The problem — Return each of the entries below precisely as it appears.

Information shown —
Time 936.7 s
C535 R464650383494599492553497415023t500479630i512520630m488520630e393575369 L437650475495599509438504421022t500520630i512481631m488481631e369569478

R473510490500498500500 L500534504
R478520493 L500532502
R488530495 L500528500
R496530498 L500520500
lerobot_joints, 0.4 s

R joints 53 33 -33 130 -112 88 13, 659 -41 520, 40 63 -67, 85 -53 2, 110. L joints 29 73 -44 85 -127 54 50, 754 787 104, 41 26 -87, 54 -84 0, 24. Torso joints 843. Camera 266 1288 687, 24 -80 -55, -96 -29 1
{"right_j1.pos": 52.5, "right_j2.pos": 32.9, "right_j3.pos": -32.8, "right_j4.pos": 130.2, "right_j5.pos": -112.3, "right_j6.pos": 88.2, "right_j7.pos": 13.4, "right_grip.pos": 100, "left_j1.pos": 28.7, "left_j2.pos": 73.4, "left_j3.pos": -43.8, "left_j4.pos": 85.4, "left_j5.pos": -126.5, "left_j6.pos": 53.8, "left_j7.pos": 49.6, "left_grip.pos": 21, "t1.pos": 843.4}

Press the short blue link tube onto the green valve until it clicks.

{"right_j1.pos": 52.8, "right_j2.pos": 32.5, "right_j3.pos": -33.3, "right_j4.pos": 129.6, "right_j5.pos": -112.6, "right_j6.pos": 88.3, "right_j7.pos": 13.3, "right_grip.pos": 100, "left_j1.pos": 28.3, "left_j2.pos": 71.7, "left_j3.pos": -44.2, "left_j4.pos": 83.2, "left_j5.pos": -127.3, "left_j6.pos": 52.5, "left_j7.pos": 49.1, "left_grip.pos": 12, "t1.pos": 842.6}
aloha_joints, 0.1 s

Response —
Time 936.7 s
C535 R464650383494599492553497415023t500479630i512520630m488520630e393575369 L437650475495599509438504421022t500520630i512481631m488481631e369569478

R473510490500498500500 L500534504
R478520493 L500532502
R488530495 L500528500
R496530498 L500520500
lerobot_joints, 0.4 s

R joints 53 33 -33 130 -112 88 13, 659 -41 520, 40 63 -67, 85 -53 2, 110. L joints 29 73 -44 85 -127 54 50, 754 787 104, 41 26 -87, 54 -84 0, 24. Torso joints 843. Camera 266 1288 687, 24 -80 -55, -96 -29 1
{"right_j1.pos": 52.5, "right_j2.pos": 32.9, "right_j3.pos": -32.8, "right_j4.pos": 130.2, "right_j5.pos": -112.3, "right_j6.pos": 88.2, "right_j7.pos": 13.4, "right_grip.pos": 100, "left_j1.pos": 28.7, "left_j2.pos": 73.4, "left_j3.pos": -43.8, "left_j4.pos": 85.4, "left_j5.pos": -126.5, "left_j6.pos": 53.8, "left_j7.pos": 49.6, "left_grip.pos": 21, "t1.pos": 843.4}

Press the short blue link tube onto the green valve until it clicks.

{"right_j1.pos": 52.8, "right_j2.pos": 32.5, "right_j3.pos": -33.3, "right_j4.pos": 129.6, "right_j5.pos": -112.6, "right_j6.pos": 88.3, "right_j7.pos": 13.3, "right_grip.pos": 100, "left_j1.pos": 28.3, "left_j2.pos": 71.7, "left_j3.pos": -44.2, "left_j4.pos": 83.2, "left_j5.pos": -127.3, "left_j6.pos": 52.5, "left_j7.pos": 49.1, "left_grip.pos": 12, "t1.pos": 842.6}
aloha_joints, 0.1 s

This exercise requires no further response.